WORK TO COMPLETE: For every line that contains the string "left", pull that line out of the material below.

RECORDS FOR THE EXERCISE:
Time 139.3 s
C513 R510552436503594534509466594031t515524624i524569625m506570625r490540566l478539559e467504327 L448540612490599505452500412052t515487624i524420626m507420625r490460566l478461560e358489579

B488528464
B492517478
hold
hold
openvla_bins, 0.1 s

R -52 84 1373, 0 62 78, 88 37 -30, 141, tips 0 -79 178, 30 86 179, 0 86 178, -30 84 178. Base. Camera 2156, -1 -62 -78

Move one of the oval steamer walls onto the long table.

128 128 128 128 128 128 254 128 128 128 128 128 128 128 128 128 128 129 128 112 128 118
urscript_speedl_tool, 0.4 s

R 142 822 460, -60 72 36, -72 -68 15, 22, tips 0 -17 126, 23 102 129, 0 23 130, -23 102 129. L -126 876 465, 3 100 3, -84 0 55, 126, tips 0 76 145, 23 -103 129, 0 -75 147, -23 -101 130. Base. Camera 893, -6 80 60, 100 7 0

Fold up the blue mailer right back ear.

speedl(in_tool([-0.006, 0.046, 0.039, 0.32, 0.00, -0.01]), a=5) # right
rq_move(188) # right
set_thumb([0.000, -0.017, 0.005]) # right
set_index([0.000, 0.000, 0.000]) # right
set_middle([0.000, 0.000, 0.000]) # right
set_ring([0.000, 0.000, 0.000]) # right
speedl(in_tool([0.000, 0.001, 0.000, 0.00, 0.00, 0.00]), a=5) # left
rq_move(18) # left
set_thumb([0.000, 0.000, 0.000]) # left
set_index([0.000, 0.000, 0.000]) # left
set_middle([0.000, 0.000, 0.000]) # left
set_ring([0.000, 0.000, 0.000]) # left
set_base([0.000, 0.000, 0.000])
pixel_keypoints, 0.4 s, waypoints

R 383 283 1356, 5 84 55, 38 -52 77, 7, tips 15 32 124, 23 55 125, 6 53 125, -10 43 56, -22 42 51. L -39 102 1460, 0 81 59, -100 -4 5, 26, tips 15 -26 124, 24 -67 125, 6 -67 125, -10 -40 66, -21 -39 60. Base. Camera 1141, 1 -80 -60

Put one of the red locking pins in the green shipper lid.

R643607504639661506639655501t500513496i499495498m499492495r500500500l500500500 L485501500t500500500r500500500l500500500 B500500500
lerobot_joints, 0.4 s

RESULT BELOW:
speedl(in_tool([0.000, 0.001, 0.000, 0.00, 0.00, 0.00]), a=5) # left
rq_move(18) # left
set_thumb([0.000, 0.000, 0.000]) # left
set_index([0.000, 0.000, 0.000]) # left
set_middle([0.000, 0.000, 0.000]) # left
set_ring([0.000, 0.000, 0.000]) # left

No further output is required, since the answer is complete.